By comparison, writer-director Rolf de Heer's Ten Canoes (2006), co-directed by Peter Djigirr, which like La libertad premiered in the Un Certain Regard section of the Cannes film festival, abounds with speech, featuring a voice-over in English depicting the events occurring in not one but two pasts of increasing remoteness from the opening's present. In the first of these historical settings, an on-screen narrator (David Gulpilil) tells the same extra-diegetically told story in Aborigine to his fellow tribesman (Jamie Gulpilil), whom he suspects of coveting his wife. The story told on-screen is intended therefore as a parable for the young man, with the same actor playing his earlier, covetous counterpart. As Ten Canoes proceeds in its telling of this story, the filmmakers frequently shift between the film's two pasts and at times even the present, featuring black-and-white for the earlier past and color for the both the present and more frequently the distant past. While there is an inelegance to de Heer and company's visual choice in this respect, their strategy does at least insure maximum intelligibly. Indeed, Ten Canoes' non-sequential narrative structure is not adopted to disorient the film's spectators.

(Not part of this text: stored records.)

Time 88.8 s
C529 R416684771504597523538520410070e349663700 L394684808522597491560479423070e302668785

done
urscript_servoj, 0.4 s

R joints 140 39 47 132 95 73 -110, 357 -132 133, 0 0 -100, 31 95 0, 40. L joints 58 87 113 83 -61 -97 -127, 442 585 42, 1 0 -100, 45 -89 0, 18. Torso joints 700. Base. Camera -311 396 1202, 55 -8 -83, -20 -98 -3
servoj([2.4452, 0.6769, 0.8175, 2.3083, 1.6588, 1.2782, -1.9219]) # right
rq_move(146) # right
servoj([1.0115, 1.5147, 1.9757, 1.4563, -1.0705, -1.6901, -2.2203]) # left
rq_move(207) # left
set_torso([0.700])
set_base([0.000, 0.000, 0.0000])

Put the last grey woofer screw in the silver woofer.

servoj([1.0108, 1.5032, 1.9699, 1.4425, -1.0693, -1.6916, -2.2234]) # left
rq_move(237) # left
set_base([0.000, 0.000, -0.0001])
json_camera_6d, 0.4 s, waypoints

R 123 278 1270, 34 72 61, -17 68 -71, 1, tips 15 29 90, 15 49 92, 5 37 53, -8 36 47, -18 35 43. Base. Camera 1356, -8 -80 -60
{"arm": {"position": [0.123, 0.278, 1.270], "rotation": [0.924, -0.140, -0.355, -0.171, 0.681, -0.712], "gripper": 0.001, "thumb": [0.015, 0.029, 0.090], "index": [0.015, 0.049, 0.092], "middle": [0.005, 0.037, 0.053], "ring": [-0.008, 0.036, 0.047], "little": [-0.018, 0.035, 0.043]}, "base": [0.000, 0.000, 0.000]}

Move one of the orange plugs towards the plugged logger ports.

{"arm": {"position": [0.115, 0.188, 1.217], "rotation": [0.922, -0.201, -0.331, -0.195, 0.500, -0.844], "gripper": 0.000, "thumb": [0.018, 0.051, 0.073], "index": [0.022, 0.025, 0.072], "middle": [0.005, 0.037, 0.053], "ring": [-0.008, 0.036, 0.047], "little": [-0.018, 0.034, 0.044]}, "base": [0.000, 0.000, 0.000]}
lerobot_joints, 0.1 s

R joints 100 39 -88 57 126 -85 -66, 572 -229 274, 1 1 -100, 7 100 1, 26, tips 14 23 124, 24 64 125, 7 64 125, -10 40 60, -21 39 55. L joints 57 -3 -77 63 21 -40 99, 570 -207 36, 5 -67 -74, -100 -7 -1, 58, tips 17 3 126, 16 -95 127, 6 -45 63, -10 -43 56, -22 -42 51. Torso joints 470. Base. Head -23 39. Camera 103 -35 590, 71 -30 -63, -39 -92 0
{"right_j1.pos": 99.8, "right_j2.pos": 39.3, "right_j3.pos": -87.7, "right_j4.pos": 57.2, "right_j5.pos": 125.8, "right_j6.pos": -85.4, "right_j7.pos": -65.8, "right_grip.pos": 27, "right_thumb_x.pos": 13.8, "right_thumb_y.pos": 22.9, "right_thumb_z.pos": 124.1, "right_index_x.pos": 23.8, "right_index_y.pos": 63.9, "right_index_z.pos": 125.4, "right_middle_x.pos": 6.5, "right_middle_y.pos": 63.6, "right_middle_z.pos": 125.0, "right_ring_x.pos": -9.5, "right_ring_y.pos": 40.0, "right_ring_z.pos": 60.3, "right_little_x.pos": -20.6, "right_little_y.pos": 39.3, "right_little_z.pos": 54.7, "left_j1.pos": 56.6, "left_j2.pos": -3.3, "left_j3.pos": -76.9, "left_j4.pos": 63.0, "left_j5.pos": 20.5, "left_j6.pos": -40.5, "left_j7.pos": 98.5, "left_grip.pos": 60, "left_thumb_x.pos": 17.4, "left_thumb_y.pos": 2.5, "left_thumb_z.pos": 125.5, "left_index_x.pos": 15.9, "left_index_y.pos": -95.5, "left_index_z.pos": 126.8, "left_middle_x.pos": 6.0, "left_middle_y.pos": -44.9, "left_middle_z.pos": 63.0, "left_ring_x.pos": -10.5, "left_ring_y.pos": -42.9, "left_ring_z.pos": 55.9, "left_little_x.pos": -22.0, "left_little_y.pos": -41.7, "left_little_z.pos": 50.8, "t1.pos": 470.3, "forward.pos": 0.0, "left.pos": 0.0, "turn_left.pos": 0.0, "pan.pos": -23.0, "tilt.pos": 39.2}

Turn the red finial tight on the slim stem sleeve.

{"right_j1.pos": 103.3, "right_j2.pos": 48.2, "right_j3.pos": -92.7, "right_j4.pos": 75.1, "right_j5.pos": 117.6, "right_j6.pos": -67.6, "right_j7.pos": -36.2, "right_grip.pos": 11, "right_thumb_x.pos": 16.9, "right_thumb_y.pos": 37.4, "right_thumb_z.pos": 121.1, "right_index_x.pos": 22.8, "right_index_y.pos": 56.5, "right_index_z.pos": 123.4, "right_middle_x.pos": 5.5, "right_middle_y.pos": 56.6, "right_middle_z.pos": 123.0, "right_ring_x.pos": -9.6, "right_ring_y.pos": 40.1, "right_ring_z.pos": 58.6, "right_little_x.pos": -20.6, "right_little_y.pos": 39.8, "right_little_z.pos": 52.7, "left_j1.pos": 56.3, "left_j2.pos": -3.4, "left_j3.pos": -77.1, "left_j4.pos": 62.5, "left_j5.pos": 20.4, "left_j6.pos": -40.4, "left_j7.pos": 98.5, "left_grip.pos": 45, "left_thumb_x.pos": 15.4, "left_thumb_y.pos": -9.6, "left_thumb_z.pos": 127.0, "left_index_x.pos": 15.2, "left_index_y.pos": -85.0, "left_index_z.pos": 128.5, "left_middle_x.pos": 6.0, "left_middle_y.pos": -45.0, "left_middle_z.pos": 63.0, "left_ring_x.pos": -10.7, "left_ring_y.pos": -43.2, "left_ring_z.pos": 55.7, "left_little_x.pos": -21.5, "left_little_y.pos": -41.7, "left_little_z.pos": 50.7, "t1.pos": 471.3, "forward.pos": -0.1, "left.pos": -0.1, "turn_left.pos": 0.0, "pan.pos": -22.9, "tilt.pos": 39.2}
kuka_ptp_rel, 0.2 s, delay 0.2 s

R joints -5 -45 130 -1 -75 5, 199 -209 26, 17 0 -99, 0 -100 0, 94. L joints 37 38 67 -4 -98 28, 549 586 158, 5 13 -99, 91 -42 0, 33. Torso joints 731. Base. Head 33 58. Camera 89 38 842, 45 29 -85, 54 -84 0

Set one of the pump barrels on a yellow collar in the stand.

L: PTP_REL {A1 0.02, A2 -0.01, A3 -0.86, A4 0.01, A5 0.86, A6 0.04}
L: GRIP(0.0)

Rather, de Heer and his fellow filmmakers utilize multiple temporalities in order to provide a historical framework for the stories being told. Specifically, Ten Canoes pursues a form for the representation of its Aboriginal people's oral history, in this case literally passed down from the past depicted in the black-and-white to the present, with narrators at both historical stages sharing the same story. In this regard, Ten Canoes represents a remaking of film language no less than does La libertad's poetic sub-documentary narrative minimality, through a form of incessant narration that almost completely eschews mimesis (the act of showing rather than telling); in this sense it is the very opposite of La libertad that shows everything and provides no commentary. Instead, de Heer and company's film uses its image track to illustrate both the story being told twice - a mark of another major direction in twenty-first century modernist art cinema, as instantiated by the works of Hong Sang-soo and Apichatpong Weerasethakul - and also the ethnographic details, the spectacle articulated by the off-screen narrator that emerge throughout the goose egg hunt on which the on-screen narrator shares the film's oral history.